A análise do arquiteto e urbanista Silvio Melo é de que o maior problema da pedestrianização da Mamede SImões aparenta ser, na verdade, uma falta de comunicação entre o município e os moradores dela. “Basicamente, falta uma explicação. Acho improvável que eles não aprovem depois que a coisa esteja pronta, porque já é uma via com fluxo reduzido, que as pessoas passam com menos velocidade”, colocou.

Isso porque, para ele, a dinâmica da Mamede já a vocaciona para a priorização do pedestre. "É legítima a preocupação dos moradores, que é fruto da desigualdade [no caso das pessoas em situação de rua]. Sabemos que qualquer coisa no Centro precisa ser muito bem pensada, porque ao mesmo tempo que é fértil para a mudança, é delicada, porque afeta um espectro social muito grande. Mas vejo com bons olhos.

O professor de engenharia civil da Universidade Federal de Pernambuco (UFPE) e da Universidade Católica de Pernambuco (Unicap) Maurício Pina pontua que pedestrianizar é uma forma de tornar a rua mais humanizada. "O que importa, acima de tudo, é a segurança da via para o pedestre, por ser o elemento mais vulnerável da corrente de trânsito”, alegou.

No entanto, ele chama atenção para a necessidade disso ser feito a partir de estudos de impacto no trânsito, que garantam que não haja o afogamento de outras ruas. Por isso, a reportagem do JC chegou a perguntar à Prefeitura do Recife se haverá mudança nas ruas vizinhas, mas não foi respondida.

EXEMPLOS PELO MUNDO

Na capital pernambucana, é levado em consideração as vias só para pedestres o fato deles representarem 46% das vítimas fatais em sinistros de trânsito, segundo Relatório Preliminar de dados coletados entre 2017 e 2019.
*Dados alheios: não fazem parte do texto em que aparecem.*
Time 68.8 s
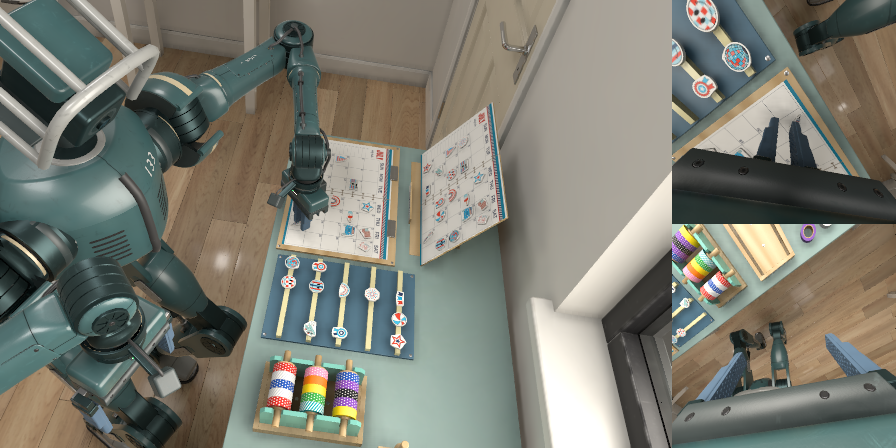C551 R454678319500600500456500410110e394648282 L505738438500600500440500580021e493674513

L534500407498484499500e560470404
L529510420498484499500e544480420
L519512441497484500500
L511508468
Além da Mamede, Recife já conta com 16 ruas exclusivas para o caminhar. A escolha tem sido feita em vias com predominância de atividade comercial e turística, como a Avenida Rio Branco, Rua da Moeda e Rua do Bom Jesus, no bairro do Recife, e a Rua da Imperatriz, na Boa Vista.

Essas características seguem as de outros exemplos bem sucedidos ao redor do mundo, como a Times Square, em Nova York, onde circulam em torno de 400 mil pessoas diariamente, a Calle Florida, em Buenos Aires, a Rue Montorgueil, em Paris, entre outras.

“Experiências de outras cidades do Brasil e do mundo são positivas, porque a via se torna mais humana, sem congestionamento, acidentes, situações que nos impactam”, disse Maurício.